When I was a junior in college I took a literature course on John Milton. The professor had us read two texts: Paradise Lost and Samson Agonistes. Hopefully I’m not Satan, but “paradise lost” resonates with me deeply.  In Milton’s hands, Samson, blinded and imprisoned by the Philistines, sought God’s guidance desperately in the darkness of his circumstances. Similarly, I agonize over the meaningless and despair that envelope me. Like Milton’s Samson, I'm a blind man in a Greek tragedy trying to unloosen his chains.

Let us finish this pathetic soliloquy of my own with Albrecht Dürer’s 1514 engraving pictured at the top. Hands down, Dürer is my favorite artist of all time. Perhaps that’s not a revelation coming from someone who’s spent years studying the German Renaissance. I’ve visited his house in Nuremberg and have a dozen mongraphs about his life and work sitting on my bookshelf. I’ve always found the iconography of Melencolia I particularly intriguing. Art critics have debated the exact meaning of the winged Melancholia and the other objects in the scene. It’s likely, though, that Dürer wanted to convey the melancholy that results when human ingenuity and creativity, when our efforts to explore the mysteries of the universe, are stifled by our intellectual insufficiency and the constraints of time. Dürer is working with certain motifs of his era. The theory of the temperaments, based upon a pseudo-medical theory stemming back to Galen, is at work here, as is the purported astrological influence of Saturn.I don’t purport to know exactly what’s going on in the picture, but I’ve certainly consulted the many art historians who’ve weighed in on it, Erwin Panofsky above all.
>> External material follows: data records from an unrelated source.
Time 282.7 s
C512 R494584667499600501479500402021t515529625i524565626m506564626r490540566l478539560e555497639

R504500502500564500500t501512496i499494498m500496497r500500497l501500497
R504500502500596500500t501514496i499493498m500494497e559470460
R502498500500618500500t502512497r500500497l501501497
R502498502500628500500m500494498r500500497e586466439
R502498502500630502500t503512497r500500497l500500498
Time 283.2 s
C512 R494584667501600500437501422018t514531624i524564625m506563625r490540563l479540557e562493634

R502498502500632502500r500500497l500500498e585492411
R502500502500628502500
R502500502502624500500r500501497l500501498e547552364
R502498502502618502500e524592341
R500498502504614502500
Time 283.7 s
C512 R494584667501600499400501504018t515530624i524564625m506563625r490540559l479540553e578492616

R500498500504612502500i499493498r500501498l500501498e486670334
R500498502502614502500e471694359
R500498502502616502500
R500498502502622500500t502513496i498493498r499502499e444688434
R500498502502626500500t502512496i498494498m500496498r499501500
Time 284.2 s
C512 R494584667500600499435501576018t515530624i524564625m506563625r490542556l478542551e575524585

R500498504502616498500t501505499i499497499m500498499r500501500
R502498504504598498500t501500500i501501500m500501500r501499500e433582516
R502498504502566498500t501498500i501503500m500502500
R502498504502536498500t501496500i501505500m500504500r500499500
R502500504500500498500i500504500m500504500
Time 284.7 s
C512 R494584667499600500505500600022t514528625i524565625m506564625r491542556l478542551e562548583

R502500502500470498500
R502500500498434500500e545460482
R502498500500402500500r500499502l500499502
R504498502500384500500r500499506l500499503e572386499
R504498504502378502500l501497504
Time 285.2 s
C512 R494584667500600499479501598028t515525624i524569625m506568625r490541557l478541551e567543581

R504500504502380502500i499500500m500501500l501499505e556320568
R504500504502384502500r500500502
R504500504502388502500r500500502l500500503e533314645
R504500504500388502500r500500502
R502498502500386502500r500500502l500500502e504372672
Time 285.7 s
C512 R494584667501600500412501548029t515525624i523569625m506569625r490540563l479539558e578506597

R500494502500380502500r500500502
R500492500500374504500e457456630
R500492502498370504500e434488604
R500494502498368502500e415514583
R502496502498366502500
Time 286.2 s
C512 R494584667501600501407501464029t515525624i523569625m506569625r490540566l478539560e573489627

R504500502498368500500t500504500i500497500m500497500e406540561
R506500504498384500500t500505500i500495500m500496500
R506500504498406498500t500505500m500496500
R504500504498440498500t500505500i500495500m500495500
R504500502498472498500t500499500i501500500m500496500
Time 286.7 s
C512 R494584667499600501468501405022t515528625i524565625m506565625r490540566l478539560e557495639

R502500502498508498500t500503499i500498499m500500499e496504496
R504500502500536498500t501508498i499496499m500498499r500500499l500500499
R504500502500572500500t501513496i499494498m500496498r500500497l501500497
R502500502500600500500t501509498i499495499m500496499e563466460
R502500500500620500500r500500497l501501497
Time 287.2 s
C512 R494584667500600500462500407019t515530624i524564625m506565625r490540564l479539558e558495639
The disconsolate figure of Melancholia sits wide-eyed amidst objects of science lying about in disarray around her.  In the background looms an unexplored universe beyond the horizon. So many questions and so little time inevitably lead one to melancholy

Agnosticism is not a comfortable place for me. Who can blame anyone—theists and atheists alike—for trying to affirm anything about life’s meaning? It’s the source of my melancholy. I don’t suffer from a lack of serotonin, nor do I need cognitive behavioral therapy. Alas! Not knowing whether there’s a purpose to it all and realizing that time is running out is an ailment of the soul that no anti-depressant could ever alleviate.